The global panic handler is your opportunity to employ your logger to use your logger to provide all relevant crash diagnostics that occur outside of responding to an HTTP request:

//
// Sample code to catch panics in the main goroutine
//
func main() {
    defer func() {
        r := recover()
        if r == nil {
            return // no panic underway
        }

        fmt.Printf("PanicHandler invoked because %v\n", r)

        // print debug stack
        debug.PrintStack()

        os.Exit(1)
    }()
}

In-Request Panic Handler

Most (if not all) Go RESTful packages use a per-request Goroutine to respond to incoming requests so they can perform in parallel. The top of this stack is under package control, and so it is up to the RESTful package maintainer to provide a panic handler.

go-restful defaults to doing nothing but offers an API to trap a panic, calling your designated callback. From there, it is up to you to log diagnostics and respond to the user. Check with your RESTful package for similar handlers.

go-restful’s default panic handler (implemented in logStackOnRecover) logs the stack trace back to the caller. Don’t use it. Write your own panic handler that leverages your logging solution and does not expose internals at a crash site to a client.

Terminating Gracefully on Request

Okay, at this point we are logging crash diagnostics, but what about amicable pod termination? Kubernetes is sending SIGTERM and because we are not yet trapping it, it is causing our process to silently exit.

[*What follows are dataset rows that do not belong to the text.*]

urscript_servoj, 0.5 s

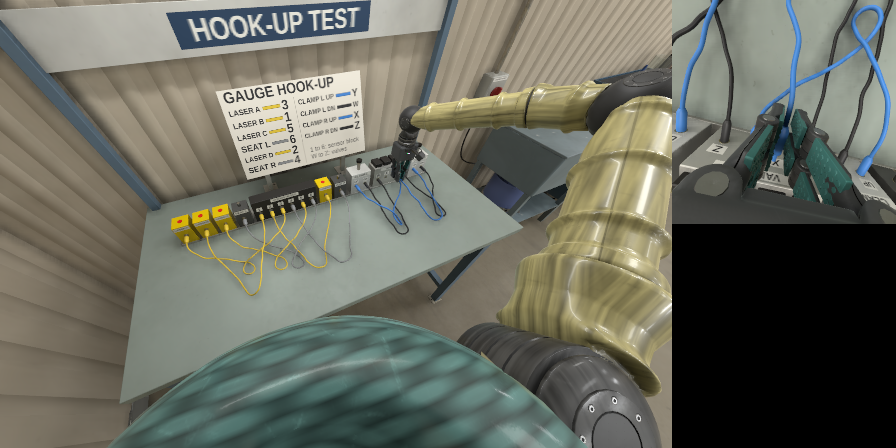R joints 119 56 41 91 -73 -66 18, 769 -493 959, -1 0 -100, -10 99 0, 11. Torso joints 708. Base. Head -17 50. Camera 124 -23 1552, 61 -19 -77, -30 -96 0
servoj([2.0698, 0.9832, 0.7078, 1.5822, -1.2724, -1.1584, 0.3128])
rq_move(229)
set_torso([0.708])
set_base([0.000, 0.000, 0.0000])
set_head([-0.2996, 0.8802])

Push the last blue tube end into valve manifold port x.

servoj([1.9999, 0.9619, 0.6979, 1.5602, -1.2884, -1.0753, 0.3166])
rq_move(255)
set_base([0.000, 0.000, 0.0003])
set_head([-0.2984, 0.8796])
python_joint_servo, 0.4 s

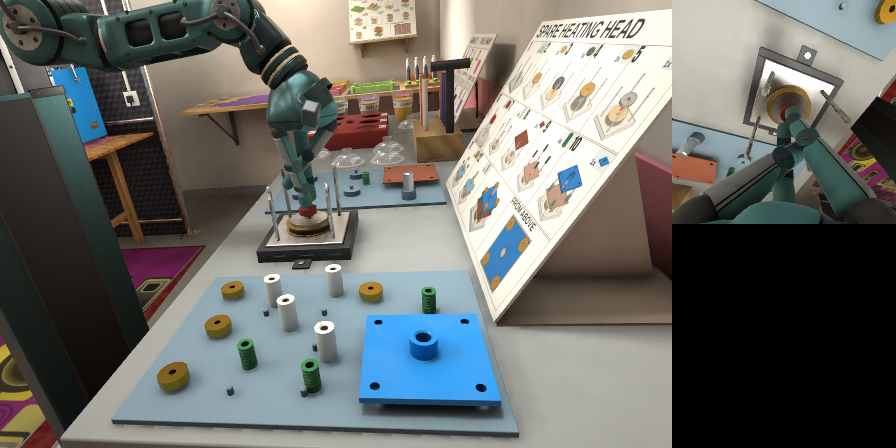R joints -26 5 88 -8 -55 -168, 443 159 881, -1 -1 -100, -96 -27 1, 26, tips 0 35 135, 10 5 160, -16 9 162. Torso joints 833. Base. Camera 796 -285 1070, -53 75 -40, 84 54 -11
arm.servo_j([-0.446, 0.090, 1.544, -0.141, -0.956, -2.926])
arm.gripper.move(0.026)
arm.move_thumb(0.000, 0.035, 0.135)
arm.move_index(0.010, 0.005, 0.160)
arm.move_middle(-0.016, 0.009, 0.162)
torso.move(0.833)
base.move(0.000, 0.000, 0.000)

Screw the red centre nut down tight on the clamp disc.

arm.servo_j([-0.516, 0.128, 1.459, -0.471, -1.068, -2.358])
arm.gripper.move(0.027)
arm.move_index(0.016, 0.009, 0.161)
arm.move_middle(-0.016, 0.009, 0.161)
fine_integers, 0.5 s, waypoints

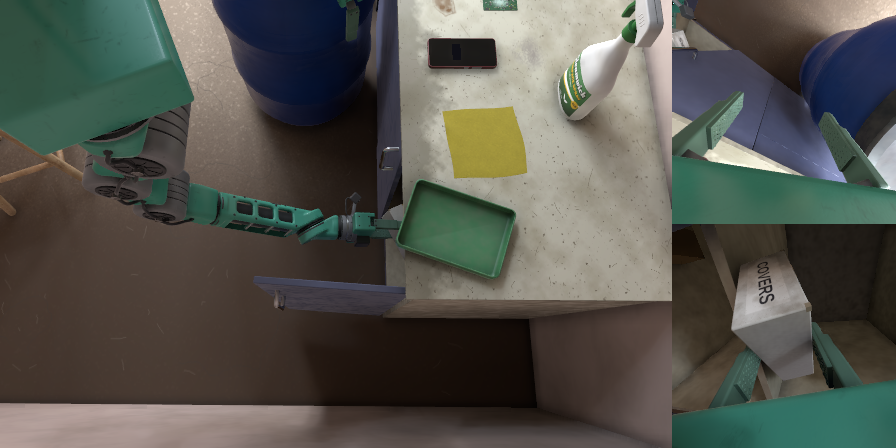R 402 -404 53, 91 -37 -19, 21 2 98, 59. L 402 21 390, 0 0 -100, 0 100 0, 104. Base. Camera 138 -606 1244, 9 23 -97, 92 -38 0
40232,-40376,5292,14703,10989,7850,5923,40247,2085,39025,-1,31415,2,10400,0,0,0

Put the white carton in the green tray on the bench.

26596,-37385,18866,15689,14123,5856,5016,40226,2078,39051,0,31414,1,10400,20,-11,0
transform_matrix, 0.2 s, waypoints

Consider the case of a DB connection over TCP. If our process has open TCP connections, a TCP connection sits idle until one side sends a packet. Killing the process without closing a TCP socket results in a half-open connection. Half-open connections are handled deep in your database driver and explicit disconnection is not necessary, but it is nice.

It avoids the need for application-level keepalive round trips to discover a half-open connection. Correctly closing all TCP connections ensures your database-side connection count telemetry is accurate. Further, if a starting pod initializes a large enough database connection pool in the timeout window, it may temporarily exceed your max db connections because the half-closed ones have not timed out yet!

//
// Sample code to trap SIGTERM
//
func main() 
    sigs := make(chan os.Signal, 1)
    signal.Notify(sigs, syscall.SIGTERM)

    go func() {
        // before you trapped SIGTERM your process would
        // have exited, so we are now on borrowed time.
        //
        // Kubernetes sends SIGTERM 30 seconds before 
        // shutting down the pod.

        sig := <-sigs

        // Log the received signal
        fmt.Printf("LOG: Caught sig ")
        fmt.Println(sig)

        // ... close TCP connections here.

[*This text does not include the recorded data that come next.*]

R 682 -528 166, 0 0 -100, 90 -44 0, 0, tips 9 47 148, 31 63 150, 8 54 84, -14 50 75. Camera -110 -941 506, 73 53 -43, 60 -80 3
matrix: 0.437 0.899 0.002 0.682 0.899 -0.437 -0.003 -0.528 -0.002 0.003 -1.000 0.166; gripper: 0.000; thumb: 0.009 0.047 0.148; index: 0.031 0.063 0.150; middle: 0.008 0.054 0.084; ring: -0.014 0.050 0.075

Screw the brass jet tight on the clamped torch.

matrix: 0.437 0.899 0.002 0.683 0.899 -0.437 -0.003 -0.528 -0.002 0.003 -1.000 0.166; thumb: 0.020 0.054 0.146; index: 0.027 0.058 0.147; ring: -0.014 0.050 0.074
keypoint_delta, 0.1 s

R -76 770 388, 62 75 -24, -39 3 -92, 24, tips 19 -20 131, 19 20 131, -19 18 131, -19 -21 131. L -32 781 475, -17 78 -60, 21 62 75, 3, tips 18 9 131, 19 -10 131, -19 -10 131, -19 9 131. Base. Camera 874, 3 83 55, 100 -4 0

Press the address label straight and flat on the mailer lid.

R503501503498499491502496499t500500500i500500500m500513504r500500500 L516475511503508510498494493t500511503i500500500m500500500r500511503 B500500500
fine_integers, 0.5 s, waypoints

        // Gracefully exit.
        // (Use runtime.GoExit() if you need to call defers)
        os.Exit(0)
    }()
}

You may also want to trap SIGINT which usually occurs when the user types Control-C. These don’t happen in production, but if you see one in a log, you can quickly recognize you aren’t looking at production logs!

No Exit Left Behind

At this point we have deeply limited the number of ways your application can silently fail in production. The resiliency of Kubernetes and the default behaviours of the Go runtime can sweep issues under the rug.

With just a few small code snippets, we are back in control of our exit conditions.

Crashing gracefully is about leaving a meaningful corpse for others to find.